For small projects, we can blissfully code away without paying any attention to physical structure and we won’t be any worse off for it. However, as a project grows, it reaches a critical point where build times become unbearably slow. This article looks into the reasons for such slow build times and explores some techniques to speed things up.
You know one of the reasons I refuse to live near most cities in the US? Traffic. I’m not talking about the “this road is crowded” type of traffic that lets you zip along at a good speed, or even about the “I can’t get out of my lane because this is so packed” type of traffic that moves slowly along. No, I’ve come to accept and deal with that. It’s the “we might as well get out of the car and enjoy the sunshine because we aren’t moving” type of traffic that I can’t stand. Amazingly enough, it seems to happen around most major cities in the US during rush hour, and sometimes this “rush hour” stretches from 7AM until 8PM. It’s a bad sign when car manufacturers have advertisements telling you how much more comfortable you’ll be in their car when you’re stuck in traffic. Under those conditions it can easily take over an hour just to cover a distance of 3 or 4 miles.
Other than pointing out that you’re much better off walking, cycling, or using public transportation, what’s the point of all this and how does it relate to the physical structure of a program? There are some things that just don’t scale well. They appear to work perfectly fine for a small number of units, but as soon as a certain threshold is reached, things seem to bog down and eventually collapse under their own weight. Just adding more lanes doesn’t appear to solve the problem either, judging by the number of clogged-up 5-lane highways everywhere. Sometimes, you need to take a step back and deal with the problem in a different way. Either that, or buy a nice music system and enjoy your time in traffic.
We might not have much of a say over how traffic should be dealt with where we live, but we certainly have a lot of choices when it comes down to structuring our C++ source code. For small projects, we can blissfully code away without paying any attention to physical structure and we won’t be any worse off for it. However, as a project grows, it reaches a critical point, and compilation times start getting slower and slower, to the point where tiny changes could make you wish you were stuck in traffic instead of staring powerlessly at your monitor. Adding a faster CPU, more memory, or a better hard drive can help make things faster, but is usually not a good long-term solution.

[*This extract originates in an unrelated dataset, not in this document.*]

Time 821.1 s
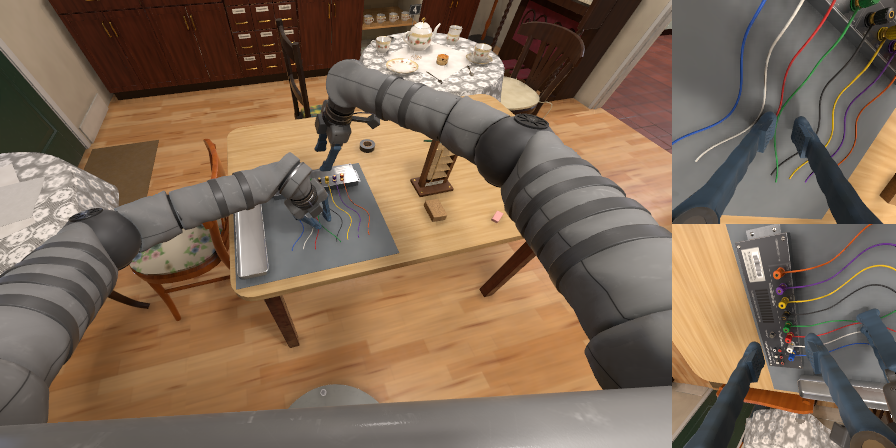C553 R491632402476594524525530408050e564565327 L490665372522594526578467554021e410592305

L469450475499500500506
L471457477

We are usually concerned with the time for two types of builds:
- Full builds. In this case we care about the time it takes to build the whole project from scratch, starting from a totally clean build. This situation comes about when we just want to use the result of the build of a project we’re not actively modifying. For example, an automated build machine will most likely be doing full builds of the game, so the turnaround time before a build is ready will depend on the full build time. Another example might be if you need to link your code with a library for which you have the source code.

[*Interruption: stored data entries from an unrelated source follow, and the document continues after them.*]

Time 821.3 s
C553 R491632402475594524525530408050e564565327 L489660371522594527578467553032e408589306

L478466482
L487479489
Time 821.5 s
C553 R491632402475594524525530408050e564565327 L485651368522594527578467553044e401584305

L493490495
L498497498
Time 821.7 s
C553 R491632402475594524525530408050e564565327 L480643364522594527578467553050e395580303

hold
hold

- Minimal builds. Once we have done a full build on a project, we then make a very small change to its source code and build it again. That’s the time for a minimal build. This is what you really care about when you’re actively working on a project, making modifications and compiling constantly. Ideally, building the project after a small change should require very little time This allows for very fast turnaround time for debugging, or even to get feedback from the compiler on silly syntax errors we just typed.

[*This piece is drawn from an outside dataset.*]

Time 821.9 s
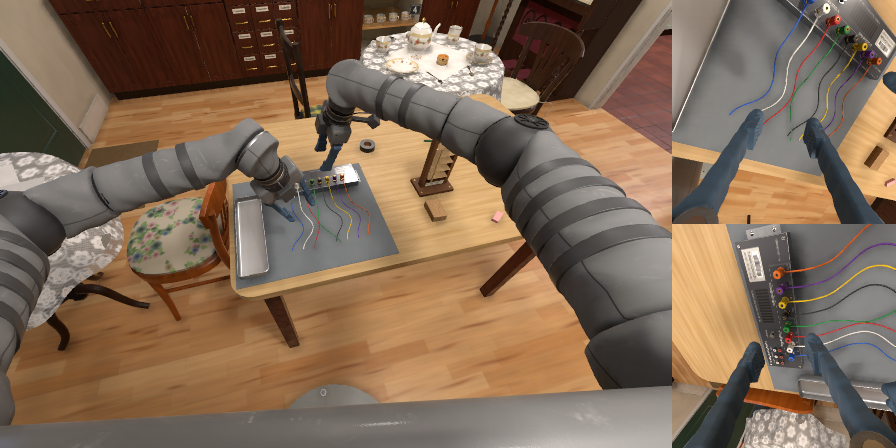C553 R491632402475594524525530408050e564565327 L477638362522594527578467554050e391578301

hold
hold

Improving the physical structure of a program often reduces the time of both types of builds. Unfortunately things don’t always work out so neatly and there are times where some changes will make one type of build faster and the other slower. Understanding what affects each compilation time allows us to optimize our compilation strategy and strike a balance that fits our needs.
Clearly, the time for both types of builds depends on the number of files and the complexity of those files. Both types of builds are also affected by the number of files each file depends on (the number of #include statements in each file). However, as we’ll see in a moment, in the case of a full build there is the chance of caching the includes of some files and reusing them for other files.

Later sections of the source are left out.